A couple of transcriptome-wide association study (TWAS) analyses identified eleven candidate genes at 3p21.31. However, only two genes, i.e., LZTFL1 and SLC6A20, showed strong 3C contacts with the rs17713054 enhancer and lung expression quantitative trait loci. Scientists found that both LZTFL1 and SLC6A20 genes have higher expression in the presence of the rs17713054 risk allele.

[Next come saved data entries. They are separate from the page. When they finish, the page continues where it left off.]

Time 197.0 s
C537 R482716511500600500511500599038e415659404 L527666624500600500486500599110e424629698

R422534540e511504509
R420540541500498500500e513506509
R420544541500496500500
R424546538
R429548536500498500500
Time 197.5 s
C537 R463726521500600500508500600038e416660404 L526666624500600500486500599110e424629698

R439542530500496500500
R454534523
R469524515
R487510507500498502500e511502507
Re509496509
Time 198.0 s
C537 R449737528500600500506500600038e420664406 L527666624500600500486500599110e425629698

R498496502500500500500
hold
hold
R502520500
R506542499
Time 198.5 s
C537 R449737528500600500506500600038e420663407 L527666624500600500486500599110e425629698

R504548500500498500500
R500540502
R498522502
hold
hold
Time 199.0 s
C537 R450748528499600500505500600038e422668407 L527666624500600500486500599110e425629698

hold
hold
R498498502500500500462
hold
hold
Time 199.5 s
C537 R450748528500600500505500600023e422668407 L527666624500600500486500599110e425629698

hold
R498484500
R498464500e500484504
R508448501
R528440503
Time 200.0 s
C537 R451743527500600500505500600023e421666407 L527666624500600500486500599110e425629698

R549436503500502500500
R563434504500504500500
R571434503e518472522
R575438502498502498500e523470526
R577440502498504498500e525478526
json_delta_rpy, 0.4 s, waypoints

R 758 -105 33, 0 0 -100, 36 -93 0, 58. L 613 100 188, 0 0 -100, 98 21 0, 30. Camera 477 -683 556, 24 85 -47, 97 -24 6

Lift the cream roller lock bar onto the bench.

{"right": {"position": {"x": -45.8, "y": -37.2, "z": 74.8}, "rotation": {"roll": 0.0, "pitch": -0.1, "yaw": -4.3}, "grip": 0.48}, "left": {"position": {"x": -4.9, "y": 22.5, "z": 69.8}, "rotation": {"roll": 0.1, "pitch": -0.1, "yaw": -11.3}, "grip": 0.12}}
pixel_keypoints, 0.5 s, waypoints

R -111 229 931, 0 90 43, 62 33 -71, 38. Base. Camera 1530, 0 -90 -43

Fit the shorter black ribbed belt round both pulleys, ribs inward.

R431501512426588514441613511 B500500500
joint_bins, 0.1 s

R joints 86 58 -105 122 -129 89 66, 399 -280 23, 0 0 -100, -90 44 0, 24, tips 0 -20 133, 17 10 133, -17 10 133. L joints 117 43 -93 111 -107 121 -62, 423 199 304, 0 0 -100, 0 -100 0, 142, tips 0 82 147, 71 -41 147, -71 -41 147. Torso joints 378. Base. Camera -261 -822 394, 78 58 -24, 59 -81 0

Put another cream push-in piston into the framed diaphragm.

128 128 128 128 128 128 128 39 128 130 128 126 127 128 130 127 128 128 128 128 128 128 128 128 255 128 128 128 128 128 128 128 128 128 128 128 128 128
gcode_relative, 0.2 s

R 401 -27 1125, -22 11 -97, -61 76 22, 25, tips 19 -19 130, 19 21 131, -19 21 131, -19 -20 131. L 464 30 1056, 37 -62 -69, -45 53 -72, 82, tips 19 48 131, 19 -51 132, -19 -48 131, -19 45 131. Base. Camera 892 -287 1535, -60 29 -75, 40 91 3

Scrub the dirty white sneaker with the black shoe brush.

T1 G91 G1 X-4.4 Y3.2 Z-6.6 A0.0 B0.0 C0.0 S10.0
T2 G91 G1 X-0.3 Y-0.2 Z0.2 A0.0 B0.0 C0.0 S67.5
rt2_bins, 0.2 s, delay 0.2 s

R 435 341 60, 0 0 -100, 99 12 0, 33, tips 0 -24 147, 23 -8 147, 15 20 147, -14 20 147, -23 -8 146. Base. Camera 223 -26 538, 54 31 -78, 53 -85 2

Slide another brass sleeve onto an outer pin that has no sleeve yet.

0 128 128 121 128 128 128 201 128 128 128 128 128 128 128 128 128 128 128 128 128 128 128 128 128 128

The biological role of SLC6A20 in SARS-CoV-2 infection is not yet clear. Previous studies have indicated that SLC6A20 is primarily expressed in the kidneys and gastrointestinal tract. It is also linked with Mendelian disease that causes renal calculi because of the failure of the reuptake of glycine in the nephron. LZTFL1 is highly expressed in pulmonary epithelial cells that include ciliated epithelial cells. These cells are the primary cellular target for SARS-CoV-2 infection. An earlier study also showed that the LZTFL1 gene encodes a cytosolic leucine zipper protein connected with the epithelial marker E-cadherin. This protein is associated with the trafficking of numerous signaling molecules.

Conclusion

Researchers have determined 3p21.31 as the COVID-19 risk locus and have also shown that a higher risk of severe infection is associated with increased expression of LZTFL1, a known EMT inhibitor. The authors recommended more studies on the potential role of LZTFL1 and EMT in pulmonary pathogenesis.